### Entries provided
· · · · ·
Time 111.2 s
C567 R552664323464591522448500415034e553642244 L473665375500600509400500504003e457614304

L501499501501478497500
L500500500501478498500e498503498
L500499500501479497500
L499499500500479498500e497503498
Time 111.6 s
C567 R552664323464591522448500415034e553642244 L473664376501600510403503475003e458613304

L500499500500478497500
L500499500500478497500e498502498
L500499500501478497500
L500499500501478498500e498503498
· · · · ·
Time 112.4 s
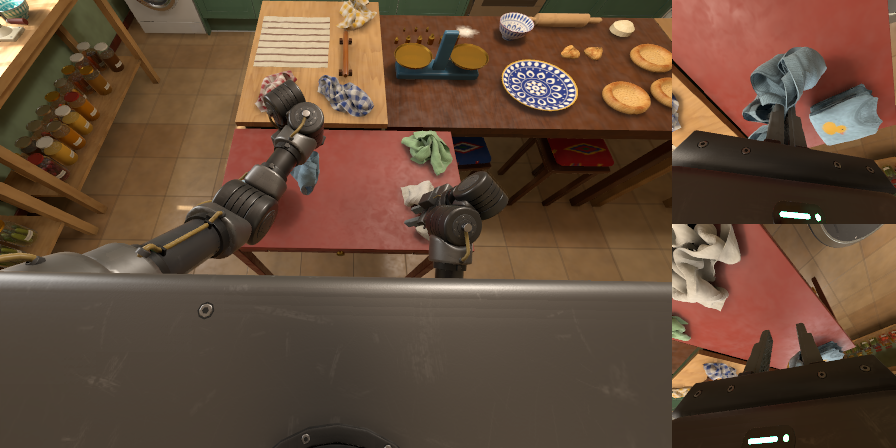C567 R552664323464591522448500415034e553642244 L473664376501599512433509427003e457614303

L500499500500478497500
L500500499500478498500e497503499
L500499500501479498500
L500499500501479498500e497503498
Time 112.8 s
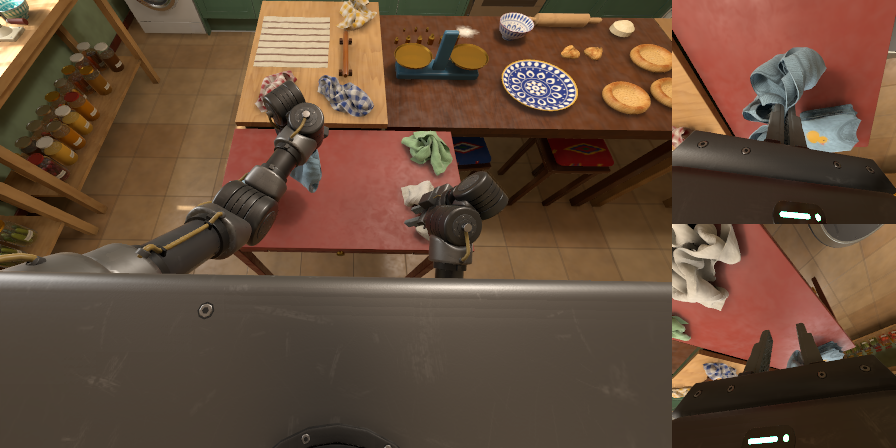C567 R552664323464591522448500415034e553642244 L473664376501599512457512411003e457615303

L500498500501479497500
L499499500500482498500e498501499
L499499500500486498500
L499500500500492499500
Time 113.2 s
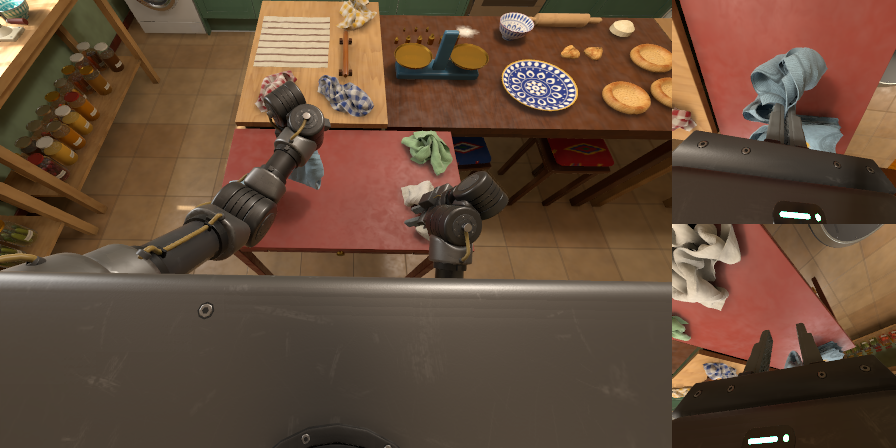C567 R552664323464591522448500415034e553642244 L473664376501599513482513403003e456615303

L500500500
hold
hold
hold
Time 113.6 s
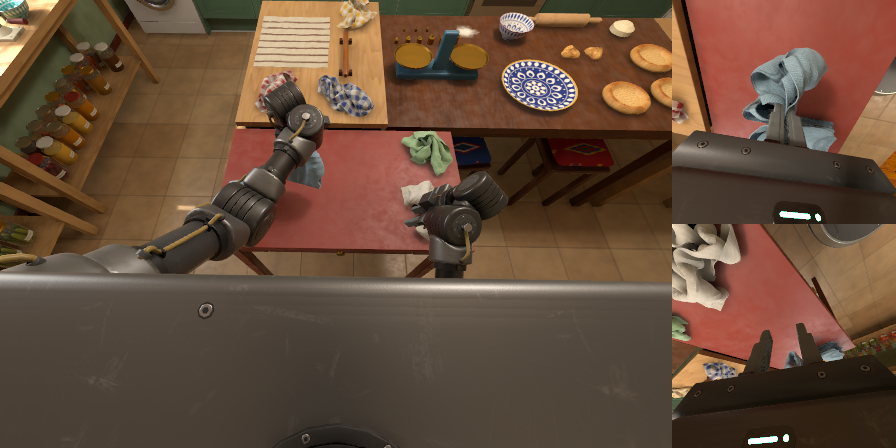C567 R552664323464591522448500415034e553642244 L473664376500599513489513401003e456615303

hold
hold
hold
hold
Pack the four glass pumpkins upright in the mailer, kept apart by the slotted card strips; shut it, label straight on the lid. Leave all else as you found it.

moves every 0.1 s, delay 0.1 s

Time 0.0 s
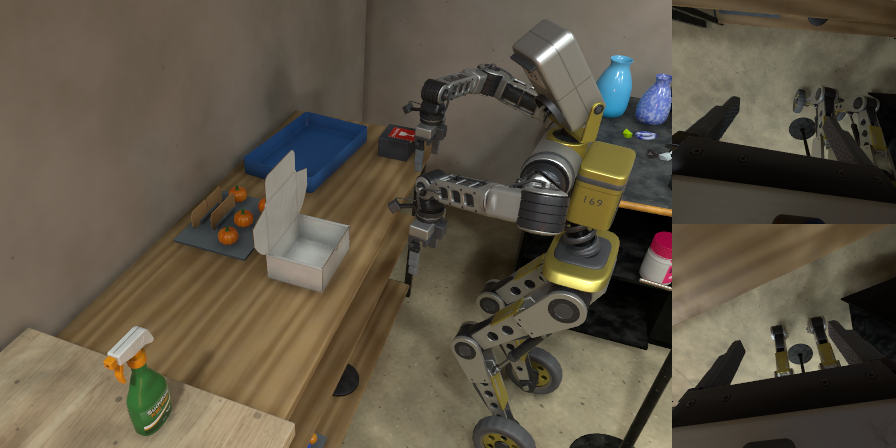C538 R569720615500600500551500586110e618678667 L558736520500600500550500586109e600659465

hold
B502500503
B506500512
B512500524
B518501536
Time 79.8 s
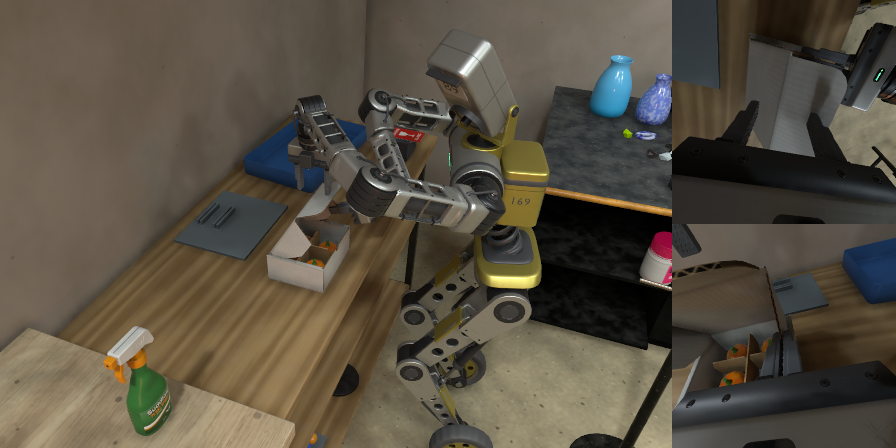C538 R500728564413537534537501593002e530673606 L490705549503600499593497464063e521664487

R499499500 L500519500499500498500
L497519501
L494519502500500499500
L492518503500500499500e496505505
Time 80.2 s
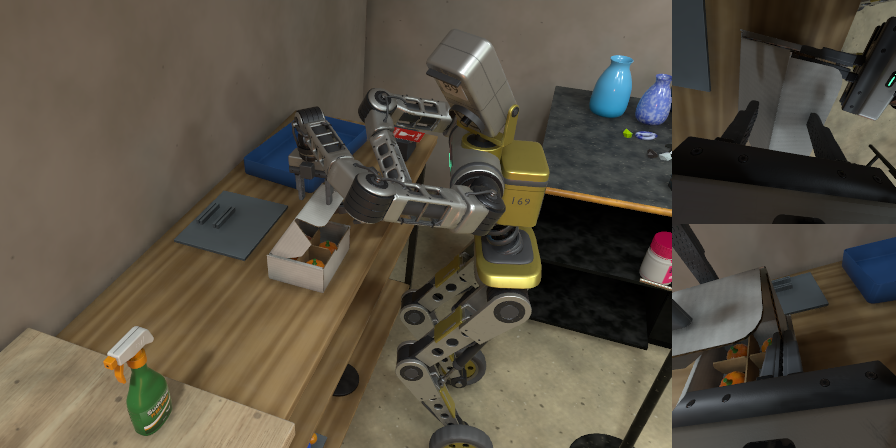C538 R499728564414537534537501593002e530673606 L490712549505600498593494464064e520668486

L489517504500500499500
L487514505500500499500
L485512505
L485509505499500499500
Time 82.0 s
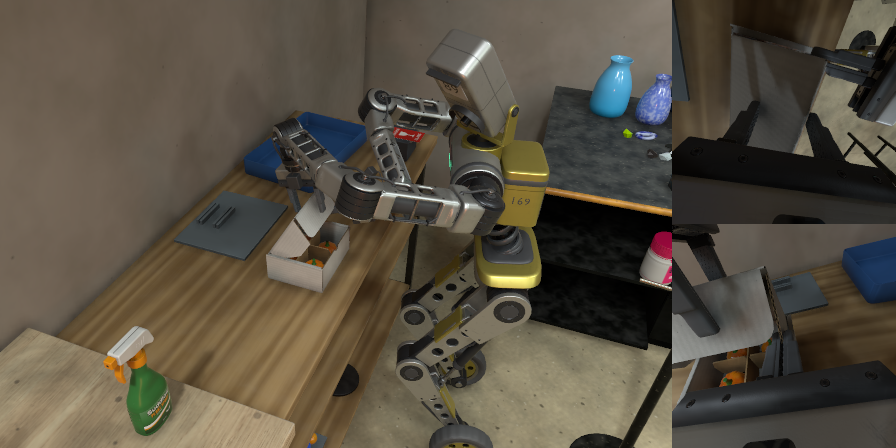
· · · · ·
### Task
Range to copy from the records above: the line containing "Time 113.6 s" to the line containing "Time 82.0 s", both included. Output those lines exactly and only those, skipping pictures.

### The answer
Time 113.6 s
C567 R552664323464591522448500415034e553642244 L473664376500599513489513401003e456615303

hold
hold
hold
hold
Pack the four glass pumpkins upright in the mailer, kept apart by the slotted card strips; shut it, label straight on the lid. Leave all else as you found it.

moves every 0.1 s, delay 0.1 s

Time 0.0 s
C538 R569720615500600500551500586110e618678667 L558736520500600500550500586109e600659465

hold
B502500503
B506500512
B512500524
B518501536
Time 79.8 s
C538 R500728564413537534537501593002e530673606 L490705549503600499593497464063e521664487

R499499500 L500519500499500498500
L497519501
L494519502500500499500
L492518503500500499500e496505505
Time 80.2 s
C538 R499728564414537534537501593002e530673606 L490712549505600498593494464064e520668486

L489517504500500499500
L487514505500500499500
L485512505
L485509505499500499500
Time 82.0 s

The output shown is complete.